The week after that I was happily high on the idea of what could be, the possibility of getting to know someone interesting and intriguing, the wide open potential of what could be.
And I wanted to tell my friends all about him and what had, and hadn't happened, but I also wanted to keep it to myself, sealed safely in the happy bubble that was floating inside me. So I talked to some close friends about him, told them he lived in Vancouver and they, meaning well, told me quite firmly that they would not allow me to go through another long distance relationship. That I shouldn't even consider it.
My bubble had been burst.
I was completely deflated. Hurt. Let down.
I talked to C-Dawg, a sad tinge to the story now that I'd been told it could. . . should never work out.
"Vancouver?" she said, her voice somewhere between amused and incredulous. "That's not long distance! Get serious. Go for it."
And I let my bubble maybe start to re-inflate. Cautiously. Maybe just a little.
Then I talked to my friend about Cary. She said good things.
Maybe there was reason to be hopefully optimistic. Maybe it was ok to be a little girly and dreamy over what-ifs.
I went for a walk with S. We had life to catch up on.
Life including Cary and the story that still makes me smile.
She encouraged me to get his email, which I did, and then she went home and tried to find out what she could about him.
See, I'm not on Facebook. (No, really.) But S is, and in the small world way that Facebook seems to work, she found that Cary and she had a mutual friend and so she looked him up for me. (The modern background check.)
You can sometimes tell a lot about a person by what they put on their Facebook, she cautioned me.
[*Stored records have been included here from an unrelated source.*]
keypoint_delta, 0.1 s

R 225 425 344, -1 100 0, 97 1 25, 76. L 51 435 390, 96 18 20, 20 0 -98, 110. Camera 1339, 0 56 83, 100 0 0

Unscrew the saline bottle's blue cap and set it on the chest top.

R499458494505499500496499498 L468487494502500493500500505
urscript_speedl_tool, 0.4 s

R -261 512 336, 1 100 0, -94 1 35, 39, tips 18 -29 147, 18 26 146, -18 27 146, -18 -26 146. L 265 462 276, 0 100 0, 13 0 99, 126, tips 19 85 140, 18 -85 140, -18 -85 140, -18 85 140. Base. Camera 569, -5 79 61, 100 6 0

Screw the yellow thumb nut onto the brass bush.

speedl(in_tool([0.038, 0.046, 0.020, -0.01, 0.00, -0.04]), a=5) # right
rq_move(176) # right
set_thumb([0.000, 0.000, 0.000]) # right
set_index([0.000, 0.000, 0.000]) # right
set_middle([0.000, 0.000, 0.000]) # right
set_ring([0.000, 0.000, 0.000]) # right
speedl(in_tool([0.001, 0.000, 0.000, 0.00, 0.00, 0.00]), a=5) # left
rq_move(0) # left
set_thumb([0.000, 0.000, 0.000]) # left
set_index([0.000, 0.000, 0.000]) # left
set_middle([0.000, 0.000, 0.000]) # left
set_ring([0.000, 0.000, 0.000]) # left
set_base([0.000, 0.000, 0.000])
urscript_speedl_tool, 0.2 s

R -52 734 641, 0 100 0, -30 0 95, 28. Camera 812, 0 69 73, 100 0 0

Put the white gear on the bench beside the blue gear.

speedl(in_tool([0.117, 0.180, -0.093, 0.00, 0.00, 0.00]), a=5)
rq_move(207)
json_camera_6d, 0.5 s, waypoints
Sometimes.
How old is he?
Me: I don't know.
Is he a smoker?
Me: Um, I don't know? (God, I hope not)
Could he maybe be a little bit immature?
Me: I don't know. I suppose.
Well, he seems like a good guy. Cute. Interesting. I'd say he was my type, you know. (We laugh, we already know we share similar excellent taste in men.)
"I say go for it." She says, "just be aware that he's human. Not perfect."
I don't want to hear it.
Don't want to know the reality of him.
Find myself running away from all the what might have been's towards it'll never work what what I thinking's.
It's all or nothing. Perfect or awful. It'll work or it'll be a disaster.
And I realize that my bubble, the one that's been growing and floating inside me will burst on its own, without anyone's help if I get too far into imagining just how great Cary is, how great we'd be together, how perfectly perfect it all will be.
I'm Icarus. My friends don't want me flying too close to the sun.
But I like the feeling.
I like the soaring giddiness of how utterly fantastic this thing I've found will be.
Every single time I meet someone I like that feeling.
And I ride it higher and higher until I'm flapping my bare arms, feathers fallen into the sea and the crash is coming, the relationship splintering and I'm left staring at the brokenness wondering how on earth I could have been so wrong again.
The extremes are familiar. Addictive perhaps.
But I'm trying to learn to ride in the middle.
Safer. A shorter distance to fall.
A smaller bubble to burst.
Expectations that can be met and exceeded.
A safe, yet joyful and giddy flight. Wings intact.